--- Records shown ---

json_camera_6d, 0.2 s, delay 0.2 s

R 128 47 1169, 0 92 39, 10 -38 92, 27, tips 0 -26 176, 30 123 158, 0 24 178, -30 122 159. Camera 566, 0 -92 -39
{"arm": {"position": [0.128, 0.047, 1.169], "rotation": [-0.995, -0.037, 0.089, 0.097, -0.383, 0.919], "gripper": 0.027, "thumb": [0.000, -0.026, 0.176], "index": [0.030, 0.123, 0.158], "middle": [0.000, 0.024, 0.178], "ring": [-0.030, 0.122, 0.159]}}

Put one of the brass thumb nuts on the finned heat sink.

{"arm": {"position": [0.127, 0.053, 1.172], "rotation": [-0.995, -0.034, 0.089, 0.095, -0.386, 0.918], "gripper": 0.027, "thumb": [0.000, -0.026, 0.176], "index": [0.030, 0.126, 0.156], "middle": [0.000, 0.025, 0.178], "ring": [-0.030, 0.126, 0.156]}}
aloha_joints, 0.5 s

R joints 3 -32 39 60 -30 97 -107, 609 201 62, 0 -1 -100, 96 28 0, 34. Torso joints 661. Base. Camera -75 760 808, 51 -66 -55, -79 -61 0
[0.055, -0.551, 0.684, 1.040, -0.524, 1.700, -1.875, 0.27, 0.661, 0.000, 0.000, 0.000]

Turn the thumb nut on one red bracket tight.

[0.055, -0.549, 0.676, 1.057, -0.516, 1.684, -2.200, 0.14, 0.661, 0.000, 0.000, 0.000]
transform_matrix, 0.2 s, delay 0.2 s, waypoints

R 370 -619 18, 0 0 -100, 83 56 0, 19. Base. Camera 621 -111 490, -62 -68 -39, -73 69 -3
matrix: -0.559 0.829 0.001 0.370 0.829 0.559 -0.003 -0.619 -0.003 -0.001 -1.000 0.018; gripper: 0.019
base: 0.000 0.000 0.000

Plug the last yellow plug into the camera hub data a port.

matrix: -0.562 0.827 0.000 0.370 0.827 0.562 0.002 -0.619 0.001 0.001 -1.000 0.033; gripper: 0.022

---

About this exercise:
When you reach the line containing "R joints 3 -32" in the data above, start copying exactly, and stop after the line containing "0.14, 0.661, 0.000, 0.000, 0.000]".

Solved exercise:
R joints 3 -32 39 60 -30 97 -107, 609 201 62, 0 -1 -100, 96 28 0, 34. Torso joints 661. Base. Camera -75 760 808, 51 -66 -55, -79 -61 0
[0.055, -0.551, 0.684, 1.040, -0.524, 1.700, -1.875, 0.27, 0.661, 0.000, 0.000, 0.000]

Turn the thumb nut on one red bracket tight.

[0.055, -0.549, 0.676, 1.057, -0.516, 1.684, -2.200, 0.14, 0.661, 0.000, 0.000, 0.000]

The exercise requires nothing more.